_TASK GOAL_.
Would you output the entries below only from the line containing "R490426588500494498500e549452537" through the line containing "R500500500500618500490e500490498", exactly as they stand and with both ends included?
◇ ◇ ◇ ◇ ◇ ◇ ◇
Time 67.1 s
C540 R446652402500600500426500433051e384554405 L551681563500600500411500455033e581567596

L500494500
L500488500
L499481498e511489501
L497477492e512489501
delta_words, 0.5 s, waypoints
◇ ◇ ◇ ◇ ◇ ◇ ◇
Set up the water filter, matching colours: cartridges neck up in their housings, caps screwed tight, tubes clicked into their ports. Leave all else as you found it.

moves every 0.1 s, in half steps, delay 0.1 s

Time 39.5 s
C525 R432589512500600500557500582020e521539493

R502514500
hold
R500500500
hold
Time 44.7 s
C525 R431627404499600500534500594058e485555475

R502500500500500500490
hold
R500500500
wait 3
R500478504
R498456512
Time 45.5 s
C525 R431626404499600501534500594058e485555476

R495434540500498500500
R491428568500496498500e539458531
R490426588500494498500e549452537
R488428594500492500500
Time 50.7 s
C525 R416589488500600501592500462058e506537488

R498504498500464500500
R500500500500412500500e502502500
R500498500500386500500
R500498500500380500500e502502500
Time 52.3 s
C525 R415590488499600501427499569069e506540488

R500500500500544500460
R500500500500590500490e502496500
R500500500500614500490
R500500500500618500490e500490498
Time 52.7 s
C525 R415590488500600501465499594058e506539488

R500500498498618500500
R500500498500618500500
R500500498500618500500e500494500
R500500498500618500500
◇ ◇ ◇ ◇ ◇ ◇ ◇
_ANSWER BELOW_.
R490426588500494498500e549452537
R488428594500492500500
Time 50.7 s
C525 R416589488500600501592500462058e506537488

R498504498500464500500
R500500500500412500500e502502500
R500498500500386500500
R500498500500380500500e502502500
Time 52.3 s
C525 R415590488499600501427499569069e506540488

R500500500500544500460
R500500500500590500490e502496500
R500500500500614500490
R500500500500618500490e500490498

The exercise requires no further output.